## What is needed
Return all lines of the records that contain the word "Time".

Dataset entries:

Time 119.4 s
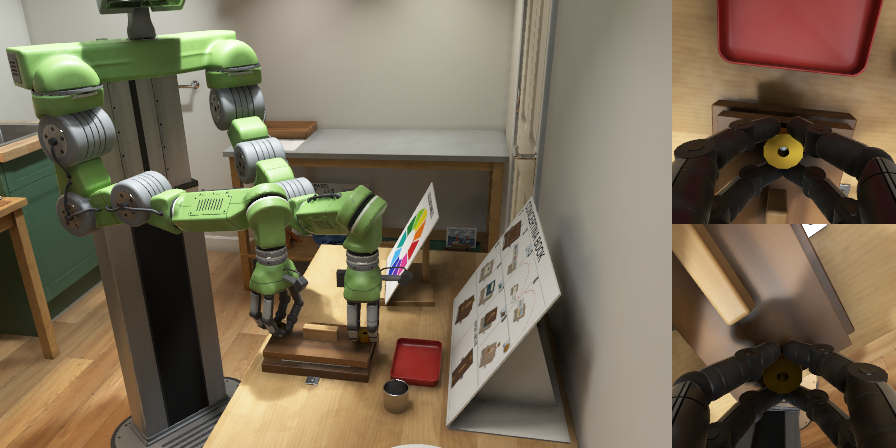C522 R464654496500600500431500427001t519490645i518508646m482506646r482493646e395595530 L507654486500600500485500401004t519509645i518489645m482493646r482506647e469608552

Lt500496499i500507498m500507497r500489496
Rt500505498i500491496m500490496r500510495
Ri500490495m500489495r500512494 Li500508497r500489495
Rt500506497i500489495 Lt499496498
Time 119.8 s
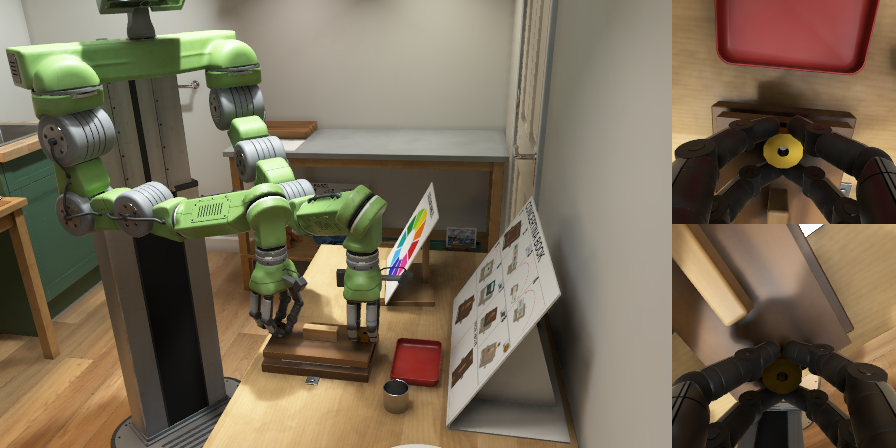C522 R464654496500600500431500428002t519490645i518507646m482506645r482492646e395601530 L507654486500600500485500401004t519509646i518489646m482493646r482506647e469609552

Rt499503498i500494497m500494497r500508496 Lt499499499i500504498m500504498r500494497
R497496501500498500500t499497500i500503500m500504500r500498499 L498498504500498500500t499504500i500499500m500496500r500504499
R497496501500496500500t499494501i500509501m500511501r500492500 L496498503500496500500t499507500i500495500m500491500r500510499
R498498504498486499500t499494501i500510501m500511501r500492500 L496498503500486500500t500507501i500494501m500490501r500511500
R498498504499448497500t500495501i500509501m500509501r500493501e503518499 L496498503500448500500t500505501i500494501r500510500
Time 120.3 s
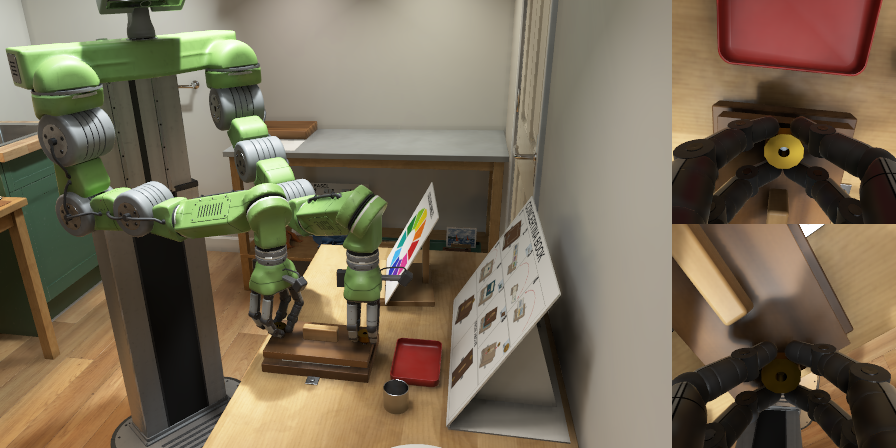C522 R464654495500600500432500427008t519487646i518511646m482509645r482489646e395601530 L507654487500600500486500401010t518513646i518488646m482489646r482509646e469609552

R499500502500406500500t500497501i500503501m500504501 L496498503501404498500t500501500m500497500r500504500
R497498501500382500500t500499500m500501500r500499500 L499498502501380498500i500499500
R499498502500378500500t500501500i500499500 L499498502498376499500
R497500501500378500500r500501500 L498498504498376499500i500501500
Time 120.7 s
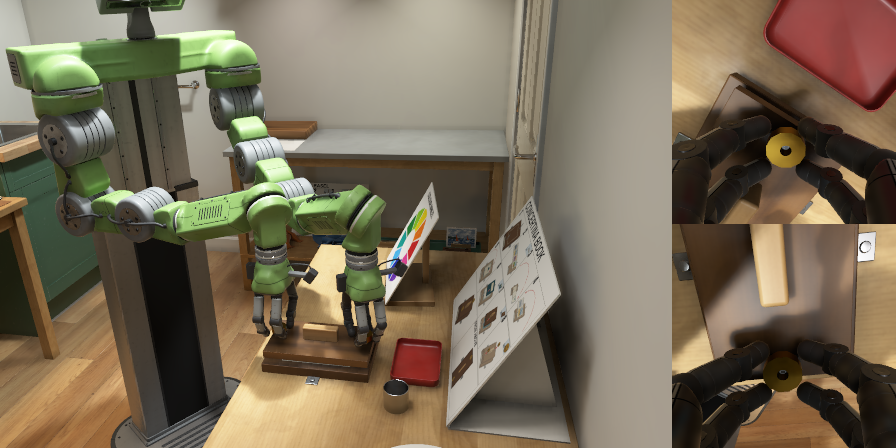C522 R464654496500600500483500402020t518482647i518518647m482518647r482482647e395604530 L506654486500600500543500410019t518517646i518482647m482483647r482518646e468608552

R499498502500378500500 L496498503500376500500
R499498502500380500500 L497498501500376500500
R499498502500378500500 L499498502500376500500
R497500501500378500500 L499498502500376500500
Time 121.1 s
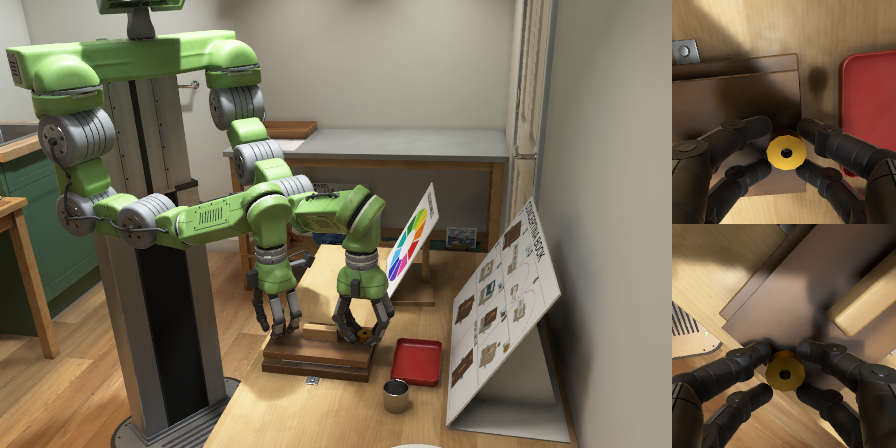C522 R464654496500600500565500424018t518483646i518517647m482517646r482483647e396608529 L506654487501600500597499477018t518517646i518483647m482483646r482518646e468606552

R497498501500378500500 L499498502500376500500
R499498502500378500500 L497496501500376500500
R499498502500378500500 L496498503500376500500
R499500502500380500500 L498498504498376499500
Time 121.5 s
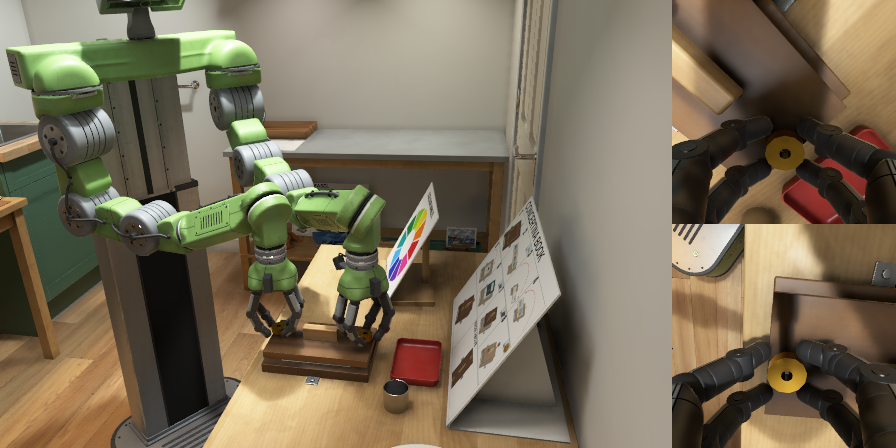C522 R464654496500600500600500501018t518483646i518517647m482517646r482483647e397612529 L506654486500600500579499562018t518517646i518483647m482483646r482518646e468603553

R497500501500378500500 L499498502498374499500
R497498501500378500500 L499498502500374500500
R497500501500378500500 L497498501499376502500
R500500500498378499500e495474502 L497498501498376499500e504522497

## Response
Time 119.4 s
Time 119.8 s
Time 120.3 s
Time 120.7 s
Time 121.1 s
Time 121.5 s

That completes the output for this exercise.